One of the largest media organizations in the world dramatically alters its business model, separating its cable programming from much of the rest of its company to set itself up for some dealmaking.

Coincidence? Not even close, according to telecom bankers and lawyers assessing this week’s developments on Wall Street and in Washington.

FCC Commissioner Brendan Carr
Comcast’s move dramatically altering its business model comes as free-market cable regulator Brendan Carr takes over the FCC. Jack Forbes

FCC Commish Brendan Carr is on the precipice to be the agency’s chair and enact market-friendly change on the floundering media business, while the giant media conglomerate Comcast announced it will break up into two different companies. 

Yes, there’s little debate that Comcast’s new business model — spinning off cable properties like MSNBC, CNBC, etc. — is a result of a more deal-friendly administration taking over the vast administrative state in DC, industry insiders tell On The Money.
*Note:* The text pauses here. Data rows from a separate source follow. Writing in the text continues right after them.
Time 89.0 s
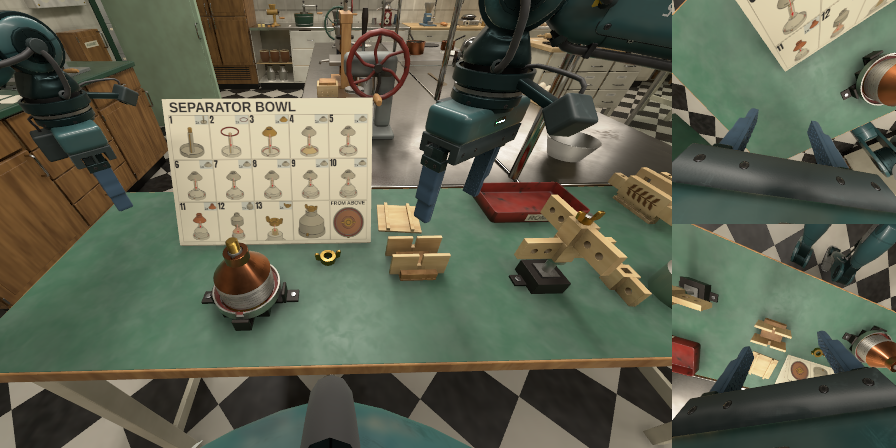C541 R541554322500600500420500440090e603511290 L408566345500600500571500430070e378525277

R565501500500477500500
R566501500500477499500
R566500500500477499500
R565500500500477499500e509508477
A much wider dispute, according to these sources, is whether Comcast’s new cable company — and the overall business reorganization — makes either entity a buyer or a seller of properties in the great media consolidation that network executives believe is coming.

Media execs, along with those bankers and lawyers who specialize in deal work, are making both cases. With the rise of 5G, it’s not just Comcast’s cable operations that could see a slimming of future profit margins (the latter, of course, from cord-cutting). 

Comcast’s balance sheet will come under additional pressure because it will be charging fewer people to use its traditional cable lines for connectivity. 

Throw in the heavy lefty bias of programming (MSNBC at the top of the list, followed by all those crappy virtue-signaling movies out of Universal in the other half of the company) that most consumers find abhorrent, and both parts of this company might need to sell stuff to survive longer-term.

MSNBC hosts on Election Day
Left-leaning MSNBC is among the cable channels being spun off by Comcast. Virginia Sherwood/MSNBC via Getty Images

The bull case for Comcast in its new form is equally compelling, in my opinion. Splitting off the cable stuff will give it a chance to grow. MSNBC and CNBC are still pretty profitable, and the new company, SpinCo, can use these profits to gain market share. 

It can become the last man standing as most other cable networks disappear or develop a digital strategy similar to what CNN is trying to do. 

Yes, 5G is supposed to be the future, but we have been predicting the future for a long time and Comcast’s cable pipes still generate significant income.

In the dealmaking scheme of things, it almost doesn’t matter because the Joe Biden FCC combined with his lefty DOJ antitrust division and Lina Khan’s deal-hating Federal Trade Commission are about to be banished. 

Trump has installed the much more deal-friendly Carr, as well as like-minded folks in other regulatory agencies. 

That’s why media industry insiders tell me they can’t wait for the dealmaking to begin.